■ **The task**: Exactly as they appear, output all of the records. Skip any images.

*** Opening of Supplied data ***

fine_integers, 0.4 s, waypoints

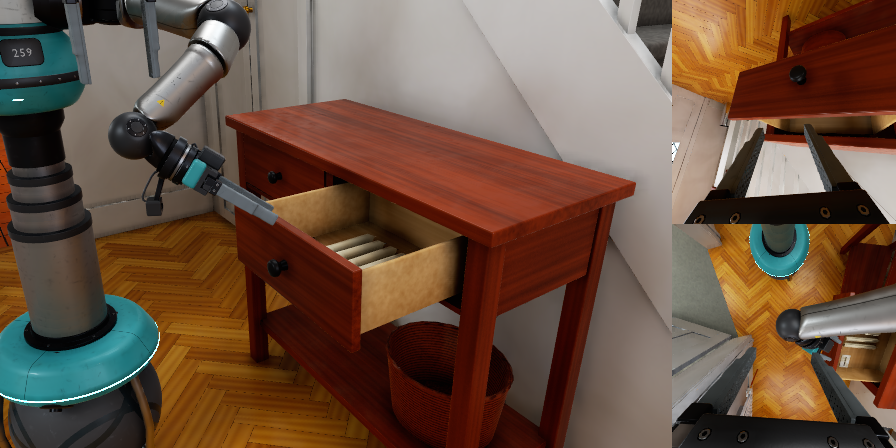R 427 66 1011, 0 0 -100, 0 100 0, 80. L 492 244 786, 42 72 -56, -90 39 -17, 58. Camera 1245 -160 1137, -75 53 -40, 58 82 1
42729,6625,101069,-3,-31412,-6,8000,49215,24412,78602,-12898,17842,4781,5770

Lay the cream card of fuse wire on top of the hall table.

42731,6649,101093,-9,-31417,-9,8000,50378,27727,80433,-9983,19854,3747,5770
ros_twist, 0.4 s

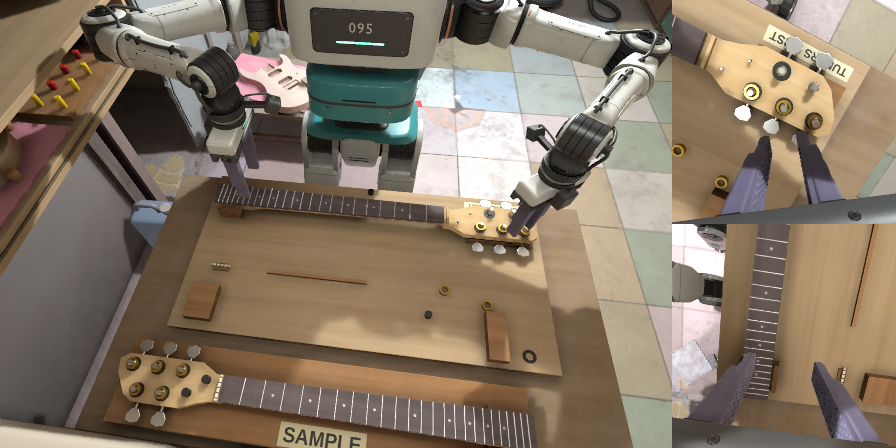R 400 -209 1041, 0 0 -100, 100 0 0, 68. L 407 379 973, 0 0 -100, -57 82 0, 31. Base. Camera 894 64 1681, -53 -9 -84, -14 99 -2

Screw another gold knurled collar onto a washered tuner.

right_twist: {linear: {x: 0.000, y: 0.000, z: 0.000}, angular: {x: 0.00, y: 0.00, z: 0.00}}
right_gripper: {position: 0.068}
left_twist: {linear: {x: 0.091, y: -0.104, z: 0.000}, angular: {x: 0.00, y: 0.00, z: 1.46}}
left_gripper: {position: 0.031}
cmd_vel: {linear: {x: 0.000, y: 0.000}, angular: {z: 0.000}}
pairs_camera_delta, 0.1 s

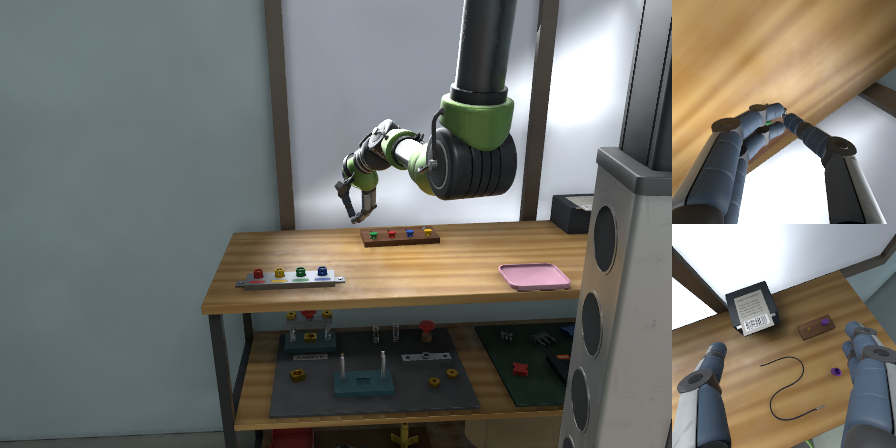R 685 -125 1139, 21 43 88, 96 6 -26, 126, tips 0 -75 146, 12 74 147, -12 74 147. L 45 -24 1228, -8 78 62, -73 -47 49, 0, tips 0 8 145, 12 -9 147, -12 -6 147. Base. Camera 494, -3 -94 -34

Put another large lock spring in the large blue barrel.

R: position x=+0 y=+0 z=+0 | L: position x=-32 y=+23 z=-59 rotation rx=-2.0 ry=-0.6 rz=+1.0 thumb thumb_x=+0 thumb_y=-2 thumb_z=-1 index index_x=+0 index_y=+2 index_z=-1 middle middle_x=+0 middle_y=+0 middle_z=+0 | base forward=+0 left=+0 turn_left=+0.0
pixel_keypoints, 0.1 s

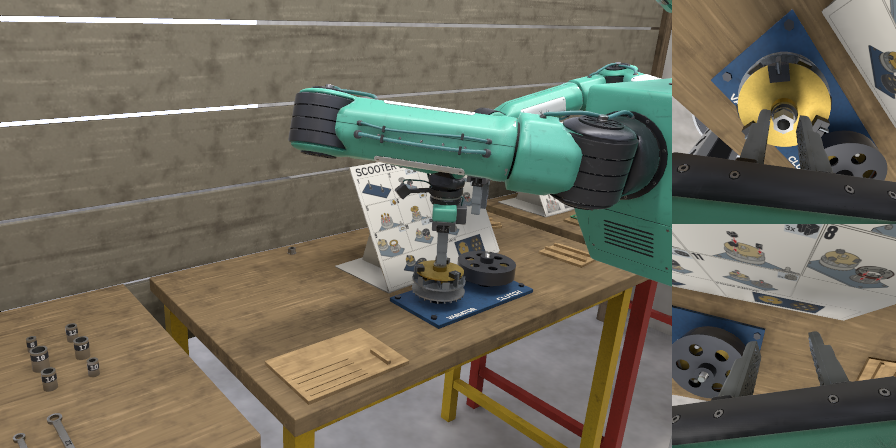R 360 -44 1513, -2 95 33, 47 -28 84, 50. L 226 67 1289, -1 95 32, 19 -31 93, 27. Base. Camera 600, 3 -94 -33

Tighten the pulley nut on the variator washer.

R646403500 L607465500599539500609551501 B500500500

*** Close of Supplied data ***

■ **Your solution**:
fine_integers, 0.4 s, waypoints

R 427 66 1011, 0 0 -100, 0 100 0, 80. L 492 244 786, 42 72 -56, -90 39 -17, 58. Camera 1245 -160 1137, -75 53 -40, 58 82 1
42729,6625,101069,-3,-31412,-6,8000,49215,24412,78602,-12898,17842,4781,5770

Lay the cream card of fuse wire on top of the hall table.

42731,6649,101093,-9,-31417,-9,8000,50378,27727,80433,-9983,19854,3747,5770
ros_twist, 0.4 s

R 400 -209 1041, 0 0 -100, 100 0 0, 68. L 407 379 973, 0 0 -100, -57 82 0, 31. Base. Camera 894 64 1681, -53 -9 -84, -14 99 -2

Screw another gold knurled collar onto a washered tuner.

right_twist: {linear: {x: 0.000, y: 0.000, z: 0.000}, angular: {x: 0.00, y: 0.00, z: 0.00}}
right_gripper: {position: 0.068}
left_twist: {linear: {x: 0.091, y: -0.104, z: 0.000}, angular: {x: 0.00, y: 0.00, z: 1.46}}
left_gripper: {position: 0.031}
cmd_vel: {linear: {x: 0.000, y: 0.000}, angular: {z: 0.000}}
pairs_camera_delta, 0.1 s

R 685 -125 1139, 21 43 88, 96 6 -26, 126, tips 0 -75 146, 12 74 147, -12 74 147. L 45 -24 1228, -8 78 62, -73 -47 49, 0, tips 0 8 145, 12 -9 147, -12 -6 147. Base. Camera 494, -3 -94 -34

Put another large lock spring in the large blue barrel.

R: position x=+0 y=+0 z=+0 | L: position x=-32 y=+23 z=-59 rotation rx=-2.0 ry=-0.6 rz=+1.0 thumb thumb_x=+0 thumb_y=-2 thumb_z=-1 index index_x=+0 index_y=+2 index_z=-1 middle middle_x=+0 middle_y=+0 middle_z=+0 | base forward=+0 left=+0 turn_left=+0.0
pixel_keypoints, 0.1 s

R 360 -44 1513, -2 95 33, 47 -28 84, 50. L 226 67 1289, -1 95 32, 19 -31 93, 27. Base. Camera 600, 3 -94 -33

Tighten the pulley nut on the variator washer.

R646403500 L607465500599539500609551501 B500500500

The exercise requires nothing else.